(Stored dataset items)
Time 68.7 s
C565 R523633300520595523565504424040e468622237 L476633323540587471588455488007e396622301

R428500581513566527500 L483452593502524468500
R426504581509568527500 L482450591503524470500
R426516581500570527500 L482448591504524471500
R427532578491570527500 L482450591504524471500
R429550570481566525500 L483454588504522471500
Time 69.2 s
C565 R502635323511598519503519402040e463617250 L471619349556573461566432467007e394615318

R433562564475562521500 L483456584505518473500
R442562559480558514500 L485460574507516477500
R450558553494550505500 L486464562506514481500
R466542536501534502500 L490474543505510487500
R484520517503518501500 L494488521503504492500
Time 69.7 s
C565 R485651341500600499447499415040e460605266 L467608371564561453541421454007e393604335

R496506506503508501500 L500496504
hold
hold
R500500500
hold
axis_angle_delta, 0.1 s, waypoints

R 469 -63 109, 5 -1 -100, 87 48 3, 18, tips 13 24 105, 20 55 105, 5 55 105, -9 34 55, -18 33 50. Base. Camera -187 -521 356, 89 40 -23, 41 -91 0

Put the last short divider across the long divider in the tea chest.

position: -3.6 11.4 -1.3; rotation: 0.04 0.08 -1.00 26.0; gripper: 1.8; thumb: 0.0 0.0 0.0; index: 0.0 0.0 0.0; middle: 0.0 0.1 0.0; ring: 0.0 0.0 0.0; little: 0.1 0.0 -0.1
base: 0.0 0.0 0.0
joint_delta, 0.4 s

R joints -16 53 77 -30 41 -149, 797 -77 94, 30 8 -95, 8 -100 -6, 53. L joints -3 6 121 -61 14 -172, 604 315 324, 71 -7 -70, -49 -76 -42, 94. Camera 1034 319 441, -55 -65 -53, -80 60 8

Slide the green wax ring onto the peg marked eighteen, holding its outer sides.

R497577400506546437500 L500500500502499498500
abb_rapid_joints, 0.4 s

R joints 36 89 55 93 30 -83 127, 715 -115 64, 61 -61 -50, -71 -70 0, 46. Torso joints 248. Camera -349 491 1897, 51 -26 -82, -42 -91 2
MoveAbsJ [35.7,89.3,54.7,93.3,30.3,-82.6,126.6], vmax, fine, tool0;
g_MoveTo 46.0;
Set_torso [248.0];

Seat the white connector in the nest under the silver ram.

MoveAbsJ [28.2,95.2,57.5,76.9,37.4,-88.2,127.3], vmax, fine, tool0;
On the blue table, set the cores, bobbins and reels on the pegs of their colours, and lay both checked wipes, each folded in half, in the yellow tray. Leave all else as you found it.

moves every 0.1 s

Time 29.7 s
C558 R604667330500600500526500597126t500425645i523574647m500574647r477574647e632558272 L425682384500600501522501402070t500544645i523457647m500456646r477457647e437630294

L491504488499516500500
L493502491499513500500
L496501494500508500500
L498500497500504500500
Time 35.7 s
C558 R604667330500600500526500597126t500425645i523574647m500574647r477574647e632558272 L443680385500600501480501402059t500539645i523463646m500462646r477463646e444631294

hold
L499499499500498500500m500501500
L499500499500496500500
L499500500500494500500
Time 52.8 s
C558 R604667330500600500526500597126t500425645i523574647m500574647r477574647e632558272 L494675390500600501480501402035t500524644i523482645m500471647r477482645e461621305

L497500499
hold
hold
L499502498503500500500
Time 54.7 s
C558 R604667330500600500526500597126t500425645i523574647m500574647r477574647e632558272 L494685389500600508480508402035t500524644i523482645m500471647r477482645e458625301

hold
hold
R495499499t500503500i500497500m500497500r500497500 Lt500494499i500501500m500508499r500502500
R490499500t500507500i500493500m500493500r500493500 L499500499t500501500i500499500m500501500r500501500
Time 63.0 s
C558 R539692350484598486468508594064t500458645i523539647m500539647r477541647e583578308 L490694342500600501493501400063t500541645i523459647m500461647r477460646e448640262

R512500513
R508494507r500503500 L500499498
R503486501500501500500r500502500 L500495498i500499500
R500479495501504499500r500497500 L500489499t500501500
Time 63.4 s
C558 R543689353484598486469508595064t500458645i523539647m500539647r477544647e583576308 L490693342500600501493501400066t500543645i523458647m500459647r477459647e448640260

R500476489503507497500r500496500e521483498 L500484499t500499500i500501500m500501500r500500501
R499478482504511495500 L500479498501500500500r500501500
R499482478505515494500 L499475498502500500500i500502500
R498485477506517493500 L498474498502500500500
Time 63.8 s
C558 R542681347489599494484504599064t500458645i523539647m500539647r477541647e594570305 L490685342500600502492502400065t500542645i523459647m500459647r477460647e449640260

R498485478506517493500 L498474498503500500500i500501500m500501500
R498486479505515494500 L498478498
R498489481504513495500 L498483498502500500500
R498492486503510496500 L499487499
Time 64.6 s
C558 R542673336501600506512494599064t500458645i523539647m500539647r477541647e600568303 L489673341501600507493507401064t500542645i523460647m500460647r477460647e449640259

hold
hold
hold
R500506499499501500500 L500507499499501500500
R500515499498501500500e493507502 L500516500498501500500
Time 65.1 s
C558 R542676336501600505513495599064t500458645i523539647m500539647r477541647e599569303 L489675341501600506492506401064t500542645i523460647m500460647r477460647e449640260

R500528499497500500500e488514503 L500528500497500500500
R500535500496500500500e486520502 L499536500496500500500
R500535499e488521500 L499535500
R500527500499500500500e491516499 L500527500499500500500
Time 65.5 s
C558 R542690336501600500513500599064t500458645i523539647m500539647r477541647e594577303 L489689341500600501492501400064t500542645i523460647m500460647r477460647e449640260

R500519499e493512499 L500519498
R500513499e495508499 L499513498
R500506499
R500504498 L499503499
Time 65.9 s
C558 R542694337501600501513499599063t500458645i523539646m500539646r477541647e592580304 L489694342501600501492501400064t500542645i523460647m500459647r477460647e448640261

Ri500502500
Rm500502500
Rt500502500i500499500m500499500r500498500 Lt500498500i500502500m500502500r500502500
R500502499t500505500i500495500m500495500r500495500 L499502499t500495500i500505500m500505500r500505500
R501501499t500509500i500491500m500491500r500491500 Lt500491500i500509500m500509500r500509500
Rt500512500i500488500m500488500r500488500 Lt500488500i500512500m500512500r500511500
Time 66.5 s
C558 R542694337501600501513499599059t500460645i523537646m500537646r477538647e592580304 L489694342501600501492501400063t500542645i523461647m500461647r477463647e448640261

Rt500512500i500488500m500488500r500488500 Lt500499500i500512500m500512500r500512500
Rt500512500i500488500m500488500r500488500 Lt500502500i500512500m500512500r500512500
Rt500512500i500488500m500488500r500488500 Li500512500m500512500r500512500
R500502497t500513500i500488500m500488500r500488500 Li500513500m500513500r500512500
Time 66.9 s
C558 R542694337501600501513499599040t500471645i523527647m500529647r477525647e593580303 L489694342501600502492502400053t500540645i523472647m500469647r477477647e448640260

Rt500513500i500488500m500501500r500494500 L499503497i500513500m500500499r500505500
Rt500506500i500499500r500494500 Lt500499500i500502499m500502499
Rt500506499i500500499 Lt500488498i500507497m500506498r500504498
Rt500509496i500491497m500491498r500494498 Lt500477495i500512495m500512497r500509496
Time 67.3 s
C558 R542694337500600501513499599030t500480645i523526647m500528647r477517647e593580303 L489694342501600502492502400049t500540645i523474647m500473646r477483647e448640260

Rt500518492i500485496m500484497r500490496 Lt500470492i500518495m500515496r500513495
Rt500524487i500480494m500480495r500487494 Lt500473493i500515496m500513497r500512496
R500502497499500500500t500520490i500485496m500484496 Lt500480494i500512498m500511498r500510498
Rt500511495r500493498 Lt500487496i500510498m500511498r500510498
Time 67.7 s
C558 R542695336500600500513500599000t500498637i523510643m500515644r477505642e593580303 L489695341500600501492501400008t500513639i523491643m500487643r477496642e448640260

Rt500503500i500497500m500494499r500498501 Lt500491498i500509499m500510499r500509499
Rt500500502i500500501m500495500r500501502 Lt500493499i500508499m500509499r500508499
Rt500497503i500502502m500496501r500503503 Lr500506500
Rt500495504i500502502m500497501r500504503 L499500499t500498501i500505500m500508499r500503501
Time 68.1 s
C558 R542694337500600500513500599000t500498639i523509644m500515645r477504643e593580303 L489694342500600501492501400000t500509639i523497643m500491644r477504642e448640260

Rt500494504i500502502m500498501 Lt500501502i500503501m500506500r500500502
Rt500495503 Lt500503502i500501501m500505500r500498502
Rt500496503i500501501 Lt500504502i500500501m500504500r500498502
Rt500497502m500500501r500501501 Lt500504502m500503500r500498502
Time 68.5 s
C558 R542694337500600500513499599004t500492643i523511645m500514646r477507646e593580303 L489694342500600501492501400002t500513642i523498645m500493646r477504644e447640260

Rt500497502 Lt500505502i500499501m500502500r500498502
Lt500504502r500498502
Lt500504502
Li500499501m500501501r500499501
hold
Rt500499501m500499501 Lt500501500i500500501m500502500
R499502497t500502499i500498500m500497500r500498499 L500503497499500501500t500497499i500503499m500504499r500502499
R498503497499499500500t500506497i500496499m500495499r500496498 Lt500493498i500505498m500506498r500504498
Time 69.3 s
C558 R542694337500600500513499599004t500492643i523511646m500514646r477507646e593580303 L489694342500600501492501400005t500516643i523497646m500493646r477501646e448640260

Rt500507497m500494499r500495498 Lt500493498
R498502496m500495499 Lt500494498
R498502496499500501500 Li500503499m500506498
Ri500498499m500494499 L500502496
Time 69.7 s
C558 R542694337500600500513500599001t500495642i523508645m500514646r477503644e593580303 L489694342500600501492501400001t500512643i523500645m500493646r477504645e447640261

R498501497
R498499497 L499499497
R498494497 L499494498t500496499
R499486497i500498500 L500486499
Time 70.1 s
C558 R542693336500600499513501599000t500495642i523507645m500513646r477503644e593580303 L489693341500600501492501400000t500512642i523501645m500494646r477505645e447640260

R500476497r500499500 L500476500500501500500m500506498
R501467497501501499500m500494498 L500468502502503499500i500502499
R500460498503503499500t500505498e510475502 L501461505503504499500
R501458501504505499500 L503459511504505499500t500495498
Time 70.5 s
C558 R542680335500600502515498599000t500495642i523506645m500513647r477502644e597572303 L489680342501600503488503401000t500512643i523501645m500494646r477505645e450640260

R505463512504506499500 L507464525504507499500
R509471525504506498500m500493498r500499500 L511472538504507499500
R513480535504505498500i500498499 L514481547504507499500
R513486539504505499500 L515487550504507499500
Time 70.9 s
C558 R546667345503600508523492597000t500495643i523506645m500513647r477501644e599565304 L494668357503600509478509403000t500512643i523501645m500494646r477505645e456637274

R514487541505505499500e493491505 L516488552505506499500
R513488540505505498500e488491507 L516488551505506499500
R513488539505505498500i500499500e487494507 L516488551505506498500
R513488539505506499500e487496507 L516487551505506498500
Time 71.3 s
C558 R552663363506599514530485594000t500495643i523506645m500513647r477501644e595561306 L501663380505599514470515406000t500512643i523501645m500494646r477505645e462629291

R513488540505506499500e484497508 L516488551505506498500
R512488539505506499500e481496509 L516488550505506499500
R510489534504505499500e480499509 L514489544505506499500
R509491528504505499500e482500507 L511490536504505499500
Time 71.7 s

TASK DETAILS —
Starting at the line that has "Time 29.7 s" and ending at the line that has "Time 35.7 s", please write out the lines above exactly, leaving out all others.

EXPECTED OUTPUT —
Time 29.7 s
C558 R604667330500600500526500597126t500425645i523574647m500574647r477574647e632558272 L425682384500600501522501402070t500544645i523457647m500456646r477457647e437630294

L491504488499516500500
L493502491499513500500
L496501494500508500500
L498500497500504500500
Time 35.7 s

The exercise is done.